Barnes D J, De S, van Hensbergen P, Moravcsik E, Melo J V
1Department of Haematology, Faculty of Medicine, Imperial College London, Hammersmith Hospital, London, UK.
Leukemia. 2007 Mar;21(3):421-6. doi: 10.1038/sj.leu.2404533. Epub 2007 Jan 25.

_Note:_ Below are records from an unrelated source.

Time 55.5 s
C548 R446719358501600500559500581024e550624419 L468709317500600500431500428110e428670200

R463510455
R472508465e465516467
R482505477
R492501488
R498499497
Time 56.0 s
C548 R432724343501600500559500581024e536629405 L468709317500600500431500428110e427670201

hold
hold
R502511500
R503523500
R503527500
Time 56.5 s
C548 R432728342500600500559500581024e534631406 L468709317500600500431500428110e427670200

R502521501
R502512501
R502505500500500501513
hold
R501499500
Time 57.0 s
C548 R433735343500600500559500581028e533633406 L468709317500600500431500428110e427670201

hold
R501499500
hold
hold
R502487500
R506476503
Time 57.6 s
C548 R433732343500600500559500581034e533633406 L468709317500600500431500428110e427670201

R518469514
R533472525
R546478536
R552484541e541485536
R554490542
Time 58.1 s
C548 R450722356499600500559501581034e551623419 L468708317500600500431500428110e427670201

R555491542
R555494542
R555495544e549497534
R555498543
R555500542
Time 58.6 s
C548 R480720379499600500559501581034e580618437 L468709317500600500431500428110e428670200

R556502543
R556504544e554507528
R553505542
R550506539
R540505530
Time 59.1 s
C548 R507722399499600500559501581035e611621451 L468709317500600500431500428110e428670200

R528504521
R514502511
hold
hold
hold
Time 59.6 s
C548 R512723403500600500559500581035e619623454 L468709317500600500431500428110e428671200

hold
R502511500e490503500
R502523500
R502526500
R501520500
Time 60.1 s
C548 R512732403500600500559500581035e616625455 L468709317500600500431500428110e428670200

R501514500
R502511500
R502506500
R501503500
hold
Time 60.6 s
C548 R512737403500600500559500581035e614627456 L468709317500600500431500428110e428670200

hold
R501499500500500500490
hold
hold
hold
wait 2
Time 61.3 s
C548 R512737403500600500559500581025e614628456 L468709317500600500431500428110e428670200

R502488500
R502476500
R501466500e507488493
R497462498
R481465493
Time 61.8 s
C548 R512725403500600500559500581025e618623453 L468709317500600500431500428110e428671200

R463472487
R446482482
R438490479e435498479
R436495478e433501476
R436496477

Imatinib mesylate is a selective inhibitor of the oncogenic tyrosine kinase, Bcr-Abl, and is widely used as a first-line treatment for chronic myeloid leukaemia (CML). Prolonged monotherapy is frequently associated with patients becoming refractory to imatinib. Therefore, there is considerable interest in small molecule inhibitors which may be used either as replacements or as adjuncts to existing imatinib therapy. For this purpose, it is most likely that drugs which do not share imatinib's mechanism of action will be most valuable. We compared two such compounds with different modes of action, adaphostin and 17-allylamino-17-demethoxygeldanamycin (17-AAG), for their cytotoxic effect and ability to induce the downregulation of cellular proteins in a murine haemopoietic cell line transformed with human p210(Bcr-Abl), and two subclones resistant to imatinib owing to an Abl-kinase domain mutation (E255K) or amplification of the BCR-ABL gene, respectively. We found that, whereas 17-AAG selectively killed Bcr-Abl-positive cells and inhibited proteins dependent on heat-shock protein 90 for their stability (p210(Bcr-Abl) and Akt), adaphostin induced the downregulation of multiple cell-signalling proteins (p210(Bcr-Abl), Akt, Bcr, Abl and STAT5a) and was cytotoxic to both Bcr-Abl-positive and -negative cells. We suggest that both compounds may prove useful in the treatment of CML but caution that undesirable side-effects may result from the inhibition of multiple cell signalling proteins.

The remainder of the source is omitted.